This footage is from a 1970 TV Special “Ballet with Edward Villella” and shows he and Patricia McBride rehearsing Tschaikovksy Pas de Deux.
Edward Villella was always busy performing not just at NYCB, but in gigs around the country. For documentaries, educational seminars, guest appearances on TV variety shows, and more. He was an ambassador of dance, bringing it into the lives of millions of people. But his hectic schedule of “gigging” wasn’t just because he loved to educate:
Eddie told John Gruen in 1970: “People tend to think of dancers as super artistic individuals who are happy to dance for nothing at all. They are thought of as being beyond the mundane financial aspects of life. Dancing in the New York City Ballet won’t make you rich. We have a popular-priced ticket, and we have a popular-price salary. I always say that I dance OUTSIDE so that I can afford to dance INSIDE. In a way, I am subsidizing my own art.”

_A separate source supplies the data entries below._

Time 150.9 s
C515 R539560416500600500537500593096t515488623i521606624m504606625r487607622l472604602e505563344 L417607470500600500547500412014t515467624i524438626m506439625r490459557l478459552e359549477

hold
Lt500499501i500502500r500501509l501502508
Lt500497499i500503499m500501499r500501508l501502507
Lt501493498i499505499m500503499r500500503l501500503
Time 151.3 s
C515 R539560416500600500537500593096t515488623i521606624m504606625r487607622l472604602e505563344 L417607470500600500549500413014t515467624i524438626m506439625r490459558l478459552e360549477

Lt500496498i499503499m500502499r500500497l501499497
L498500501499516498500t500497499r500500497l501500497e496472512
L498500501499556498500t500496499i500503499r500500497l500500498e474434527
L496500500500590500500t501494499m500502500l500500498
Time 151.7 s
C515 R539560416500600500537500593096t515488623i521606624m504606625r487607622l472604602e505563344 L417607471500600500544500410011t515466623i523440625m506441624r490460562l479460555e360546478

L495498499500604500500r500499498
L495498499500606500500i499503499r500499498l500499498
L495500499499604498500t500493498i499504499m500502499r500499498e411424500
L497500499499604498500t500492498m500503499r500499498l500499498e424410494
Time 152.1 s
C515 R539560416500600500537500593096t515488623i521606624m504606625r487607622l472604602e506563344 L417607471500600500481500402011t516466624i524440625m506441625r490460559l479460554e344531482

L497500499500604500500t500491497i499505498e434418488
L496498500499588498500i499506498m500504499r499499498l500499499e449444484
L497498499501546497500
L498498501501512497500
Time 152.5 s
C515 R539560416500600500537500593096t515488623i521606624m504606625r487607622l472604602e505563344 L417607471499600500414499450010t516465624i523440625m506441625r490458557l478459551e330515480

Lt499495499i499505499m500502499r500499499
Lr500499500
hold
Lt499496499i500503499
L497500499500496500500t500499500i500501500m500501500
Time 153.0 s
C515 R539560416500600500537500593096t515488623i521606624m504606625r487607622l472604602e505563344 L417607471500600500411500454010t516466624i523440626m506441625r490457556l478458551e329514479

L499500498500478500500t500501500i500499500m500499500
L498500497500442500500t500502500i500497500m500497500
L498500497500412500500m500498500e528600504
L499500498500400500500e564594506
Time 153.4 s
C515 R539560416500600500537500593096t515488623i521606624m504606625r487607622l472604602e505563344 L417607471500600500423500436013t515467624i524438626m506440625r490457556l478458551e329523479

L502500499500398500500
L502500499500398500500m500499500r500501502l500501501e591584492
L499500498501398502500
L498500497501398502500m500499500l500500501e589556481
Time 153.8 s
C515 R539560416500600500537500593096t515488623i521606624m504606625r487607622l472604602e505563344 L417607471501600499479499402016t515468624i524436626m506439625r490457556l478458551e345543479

—The Private World of Ballet by John Gruen

"One of the most heartening aspects of the America dance scene is its generally high professional level. Who, for example, would imagine it possible to sit in a spacious junior high school auditorium here in White Plains and watch Patricia McBride and Edward Villella give as dazzling display of dancing as could be found anywhere? For a few moments while they were dancing last night, one knew with certainty that at that instant there could be no better dancing taking place anywhere else in the world, It is a curious feeling to have in White Plains.
"These two stars from the New York City Ballet were appearing as guest artists with the Eglevsky Ballet Company. They danced “Tchaikovsky Pas de Deux." Miss McBride, with her fineboned delicacy and increasingly eloquent shadings of movement, has developed into a pride and joy of American dance.
"As for Mr. Villella, he is one of the world’s greatest male dancers, and he cannot dance an impeccable step without giving it the imprint of his character, that urchin, Latin Harlequin-style that sets him apart from his peers. There is, incidentally, only one definition of a great dancer, who has to dance not only with a fair selection of all the hooray adverbs ever applied to dancing but also in a way unique to himself. A great dancer dances for himself, and dances unmistakably. Mr. Villella is that extraordinatily rare thing, a great dancer."